The theorem unifies the conservation laws to offer a general “law of continuity in change”. It doesn’t say theories can’t have discontinuities, only that uses of energy can’t, while pointing quite directly to nature’s marvelous “approximation to discontinuities”, her way of multiplying inequities on the way to precipitating dramatic changes in form in the organization in her complex systems.
Unifying the conservation laws shows its important to understand them as an infinite series of conservation laws, for all the derivative rates of change for energy use in physical processes. So as a whole it offers “a law of continuity”. http://www.synapse9.com/drafts/LawOfContinuity.pdf You can simplify the idea of it to saying “it takes a process to change a process”.

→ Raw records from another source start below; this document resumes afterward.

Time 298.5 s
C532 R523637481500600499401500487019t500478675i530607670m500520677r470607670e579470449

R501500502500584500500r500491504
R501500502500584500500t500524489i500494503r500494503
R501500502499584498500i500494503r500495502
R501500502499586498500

To see it happen you watch transitions intently enough to slow down the universe for your eyes, closely examining the steps nature takes to get things started, a fire, an eye blink, a plant, or any other “event”. What you find are little bursts of self-organization, following a non-linear trend most people would call “growth”, a process just full of things happening with a bang.

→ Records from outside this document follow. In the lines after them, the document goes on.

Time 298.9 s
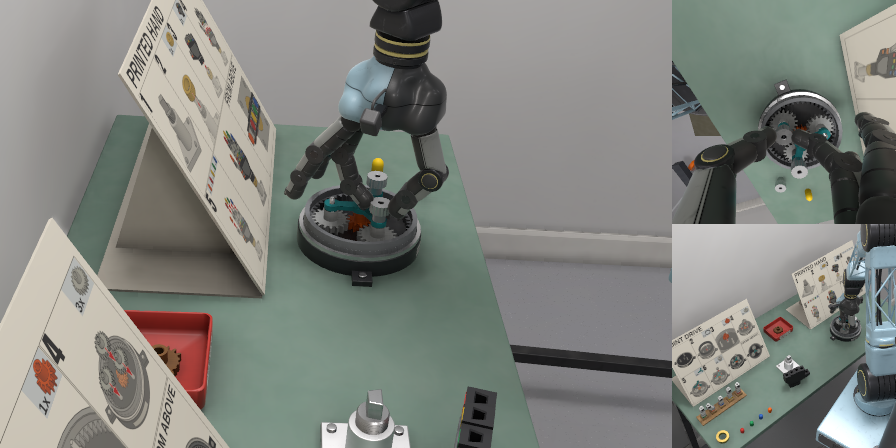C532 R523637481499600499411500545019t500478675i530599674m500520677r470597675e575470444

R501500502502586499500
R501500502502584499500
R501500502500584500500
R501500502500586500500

Growth is a distributed process of multiplying inequalities, is the relevance here. It’s a process of continually swelling inequities throughout a system, an explosion of increasing energy use, complex organization and change, that invariably triggers its own change in form. Where I first got the idea was by training my eyes to slow down the flowing changes of natural air currents, so I could watch “what made them so lively”, letting me discover how stable convection cells form from the instability of growing ones.http://www.synapse9.com/airwork_.htm
So, inequity is a natural byproduct of growth, essential to the systems growth builds, and as a process naturally leading to a change in form. In economics one common way for it to first cause growing inequity and then result in stability is by people realizing they’ve built as much as they can manage. Then they devote their resources to caring for what they built instead of continuing to build till that destabilizes it.
Is that possible for us?? I don’t know, but I think the physics implies we’re sure to find out.